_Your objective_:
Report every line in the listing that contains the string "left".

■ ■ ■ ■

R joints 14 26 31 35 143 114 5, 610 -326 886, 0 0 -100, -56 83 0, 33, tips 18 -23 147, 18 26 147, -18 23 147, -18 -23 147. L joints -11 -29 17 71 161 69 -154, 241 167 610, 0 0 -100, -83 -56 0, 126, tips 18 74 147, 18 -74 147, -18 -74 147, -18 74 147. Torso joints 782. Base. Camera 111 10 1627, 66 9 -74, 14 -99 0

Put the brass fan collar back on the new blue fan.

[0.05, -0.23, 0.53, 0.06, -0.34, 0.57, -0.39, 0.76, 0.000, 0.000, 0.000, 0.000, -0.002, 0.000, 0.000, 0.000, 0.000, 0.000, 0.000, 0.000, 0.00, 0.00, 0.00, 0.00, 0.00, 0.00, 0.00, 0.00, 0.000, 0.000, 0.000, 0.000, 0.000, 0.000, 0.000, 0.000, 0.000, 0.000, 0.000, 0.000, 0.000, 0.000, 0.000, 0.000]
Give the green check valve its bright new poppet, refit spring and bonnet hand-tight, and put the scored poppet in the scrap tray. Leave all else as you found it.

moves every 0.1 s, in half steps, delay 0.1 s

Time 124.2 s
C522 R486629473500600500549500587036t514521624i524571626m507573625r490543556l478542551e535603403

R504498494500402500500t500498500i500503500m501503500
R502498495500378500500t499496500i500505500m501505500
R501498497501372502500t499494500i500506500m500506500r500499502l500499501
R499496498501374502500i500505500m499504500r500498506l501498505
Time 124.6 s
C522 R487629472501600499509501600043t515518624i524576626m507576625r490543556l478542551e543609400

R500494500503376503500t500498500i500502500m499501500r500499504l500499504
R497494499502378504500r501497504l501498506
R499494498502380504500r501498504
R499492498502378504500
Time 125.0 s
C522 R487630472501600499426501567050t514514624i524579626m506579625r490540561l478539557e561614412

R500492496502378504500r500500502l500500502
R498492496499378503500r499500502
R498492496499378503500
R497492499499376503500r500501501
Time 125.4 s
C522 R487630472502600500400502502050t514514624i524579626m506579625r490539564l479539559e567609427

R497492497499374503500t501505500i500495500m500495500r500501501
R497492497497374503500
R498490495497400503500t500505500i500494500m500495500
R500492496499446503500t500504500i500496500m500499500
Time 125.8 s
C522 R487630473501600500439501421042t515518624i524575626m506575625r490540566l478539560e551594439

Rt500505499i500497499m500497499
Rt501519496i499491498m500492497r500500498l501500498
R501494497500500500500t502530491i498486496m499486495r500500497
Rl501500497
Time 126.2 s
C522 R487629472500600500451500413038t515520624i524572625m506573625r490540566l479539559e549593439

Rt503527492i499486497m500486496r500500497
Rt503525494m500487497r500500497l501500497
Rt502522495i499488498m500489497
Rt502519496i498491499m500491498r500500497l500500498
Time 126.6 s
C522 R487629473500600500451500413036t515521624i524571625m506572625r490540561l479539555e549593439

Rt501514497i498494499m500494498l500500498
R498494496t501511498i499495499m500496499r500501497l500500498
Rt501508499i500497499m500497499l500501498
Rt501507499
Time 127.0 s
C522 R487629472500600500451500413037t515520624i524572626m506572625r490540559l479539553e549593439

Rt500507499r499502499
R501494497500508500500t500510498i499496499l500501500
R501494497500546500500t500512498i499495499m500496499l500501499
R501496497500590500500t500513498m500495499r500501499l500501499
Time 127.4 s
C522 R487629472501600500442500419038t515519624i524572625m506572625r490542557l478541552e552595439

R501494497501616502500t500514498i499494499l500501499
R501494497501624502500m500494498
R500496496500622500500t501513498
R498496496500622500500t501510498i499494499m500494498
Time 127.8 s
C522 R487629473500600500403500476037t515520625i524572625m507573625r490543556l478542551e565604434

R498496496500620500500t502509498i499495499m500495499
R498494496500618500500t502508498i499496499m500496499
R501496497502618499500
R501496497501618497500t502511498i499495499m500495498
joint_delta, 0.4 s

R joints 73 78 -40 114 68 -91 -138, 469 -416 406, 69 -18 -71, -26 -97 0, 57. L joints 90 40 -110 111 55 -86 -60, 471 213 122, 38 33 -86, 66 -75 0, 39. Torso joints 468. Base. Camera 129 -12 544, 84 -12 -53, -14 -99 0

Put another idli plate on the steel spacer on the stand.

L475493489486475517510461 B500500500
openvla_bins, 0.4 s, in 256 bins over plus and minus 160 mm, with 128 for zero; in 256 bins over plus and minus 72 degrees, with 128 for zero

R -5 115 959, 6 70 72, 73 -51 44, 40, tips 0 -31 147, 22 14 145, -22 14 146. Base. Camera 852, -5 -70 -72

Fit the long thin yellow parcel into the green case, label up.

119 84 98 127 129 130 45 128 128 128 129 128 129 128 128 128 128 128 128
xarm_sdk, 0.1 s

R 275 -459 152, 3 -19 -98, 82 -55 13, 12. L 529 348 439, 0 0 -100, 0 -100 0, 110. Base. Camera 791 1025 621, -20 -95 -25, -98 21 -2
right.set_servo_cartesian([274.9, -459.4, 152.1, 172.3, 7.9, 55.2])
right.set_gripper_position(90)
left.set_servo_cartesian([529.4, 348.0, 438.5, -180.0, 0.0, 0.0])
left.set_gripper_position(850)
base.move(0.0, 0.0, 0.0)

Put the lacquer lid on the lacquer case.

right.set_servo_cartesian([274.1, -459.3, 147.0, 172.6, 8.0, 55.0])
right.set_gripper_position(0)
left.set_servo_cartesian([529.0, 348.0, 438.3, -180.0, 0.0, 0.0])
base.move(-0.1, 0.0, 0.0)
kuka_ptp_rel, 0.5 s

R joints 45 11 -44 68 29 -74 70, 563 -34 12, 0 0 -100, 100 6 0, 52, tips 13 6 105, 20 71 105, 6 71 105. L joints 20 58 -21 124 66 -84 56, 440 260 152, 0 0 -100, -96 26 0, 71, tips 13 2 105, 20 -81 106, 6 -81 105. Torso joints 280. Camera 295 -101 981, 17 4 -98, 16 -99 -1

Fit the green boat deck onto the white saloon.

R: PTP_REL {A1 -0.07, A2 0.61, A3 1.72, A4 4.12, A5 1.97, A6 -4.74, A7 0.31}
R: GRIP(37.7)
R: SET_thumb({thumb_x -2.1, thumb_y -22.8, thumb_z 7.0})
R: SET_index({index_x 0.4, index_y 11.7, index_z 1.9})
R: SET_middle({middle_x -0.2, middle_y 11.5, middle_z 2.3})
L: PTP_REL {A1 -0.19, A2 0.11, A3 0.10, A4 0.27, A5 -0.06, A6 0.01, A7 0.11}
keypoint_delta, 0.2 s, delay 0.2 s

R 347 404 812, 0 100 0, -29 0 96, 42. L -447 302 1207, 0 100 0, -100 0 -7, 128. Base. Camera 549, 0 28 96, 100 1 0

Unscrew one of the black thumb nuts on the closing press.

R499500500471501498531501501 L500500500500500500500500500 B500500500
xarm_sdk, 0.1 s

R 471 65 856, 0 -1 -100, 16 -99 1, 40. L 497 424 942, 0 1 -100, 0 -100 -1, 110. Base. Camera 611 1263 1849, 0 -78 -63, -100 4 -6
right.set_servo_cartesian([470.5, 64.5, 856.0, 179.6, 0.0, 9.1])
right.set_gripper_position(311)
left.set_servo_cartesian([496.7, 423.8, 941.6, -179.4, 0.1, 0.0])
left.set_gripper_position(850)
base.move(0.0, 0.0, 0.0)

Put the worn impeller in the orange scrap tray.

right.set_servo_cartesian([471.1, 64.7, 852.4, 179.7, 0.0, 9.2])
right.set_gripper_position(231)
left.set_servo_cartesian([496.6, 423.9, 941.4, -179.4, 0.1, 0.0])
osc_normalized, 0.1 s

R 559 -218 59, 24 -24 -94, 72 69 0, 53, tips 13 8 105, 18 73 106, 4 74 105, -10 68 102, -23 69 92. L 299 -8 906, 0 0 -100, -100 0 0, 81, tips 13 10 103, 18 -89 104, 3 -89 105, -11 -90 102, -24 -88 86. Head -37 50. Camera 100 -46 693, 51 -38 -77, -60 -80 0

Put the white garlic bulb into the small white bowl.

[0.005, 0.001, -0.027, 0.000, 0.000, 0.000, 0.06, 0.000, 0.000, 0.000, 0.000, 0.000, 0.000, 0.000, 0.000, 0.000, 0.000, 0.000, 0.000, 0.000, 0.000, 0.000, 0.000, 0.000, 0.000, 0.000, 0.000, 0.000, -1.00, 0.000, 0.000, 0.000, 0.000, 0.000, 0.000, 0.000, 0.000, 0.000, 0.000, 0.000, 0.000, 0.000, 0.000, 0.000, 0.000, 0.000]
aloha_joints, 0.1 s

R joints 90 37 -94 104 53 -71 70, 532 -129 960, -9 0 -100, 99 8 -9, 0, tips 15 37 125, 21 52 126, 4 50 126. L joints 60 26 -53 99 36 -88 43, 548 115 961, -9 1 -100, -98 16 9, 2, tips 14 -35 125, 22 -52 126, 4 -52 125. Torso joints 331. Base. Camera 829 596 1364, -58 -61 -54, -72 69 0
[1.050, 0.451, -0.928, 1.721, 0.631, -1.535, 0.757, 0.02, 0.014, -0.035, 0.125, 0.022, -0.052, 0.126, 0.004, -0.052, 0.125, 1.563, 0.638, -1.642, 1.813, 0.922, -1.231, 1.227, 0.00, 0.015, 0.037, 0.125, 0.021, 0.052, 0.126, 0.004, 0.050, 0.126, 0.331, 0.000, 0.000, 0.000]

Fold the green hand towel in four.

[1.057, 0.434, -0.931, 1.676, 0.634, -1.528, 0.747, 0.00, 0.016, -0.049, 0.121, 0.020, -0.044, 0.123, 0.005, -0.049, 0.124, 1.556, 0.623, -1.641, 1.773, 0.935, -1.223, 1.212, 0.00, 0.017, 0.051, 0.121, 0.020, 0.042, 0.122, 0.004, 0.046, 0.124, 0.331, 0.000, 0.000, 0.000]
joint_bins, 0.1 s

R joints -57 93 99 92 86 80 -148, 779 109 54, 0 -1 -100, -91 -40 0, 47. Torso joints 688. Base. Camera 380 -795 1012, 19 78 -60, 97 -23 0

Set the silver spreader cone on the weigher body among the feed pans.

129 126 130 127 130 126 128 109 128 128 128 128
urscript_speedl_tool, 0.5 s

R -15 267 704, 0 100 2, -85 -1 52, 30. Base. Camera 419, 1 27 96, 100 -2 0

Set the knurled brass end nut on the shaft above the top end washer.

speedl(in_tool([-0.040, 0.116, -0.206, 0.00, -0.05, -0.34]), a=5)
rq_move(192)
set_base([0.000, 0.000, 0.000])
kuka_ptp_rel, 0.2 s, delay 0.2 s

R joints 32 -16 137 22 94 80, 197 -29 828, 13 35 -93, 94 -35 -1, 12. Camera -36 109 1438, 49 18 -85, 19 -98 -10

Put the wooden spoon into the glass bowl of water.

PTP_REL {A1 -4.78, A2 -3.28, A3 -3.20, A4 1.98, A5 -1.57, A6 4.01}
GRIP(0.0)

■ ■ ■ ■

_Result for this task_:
left.set_servo_cartesian([529.4, 348.0, 438.5, -180.0, 0.0, 0.0])
left.set_gripper_position(850)
left.set_servo_cartesian([529.0, 348.0, 438.3, -180.0, 0.0, 0.0])
left.set_servo_cartesian([496.7, 423.8, 941.6, -179.4, 0.1, 0.0])
left.set_gripper_position(850)
left.set_servo_cartesian([496.6, 423.9, 941.4, -179.4, 0.1, 0.0])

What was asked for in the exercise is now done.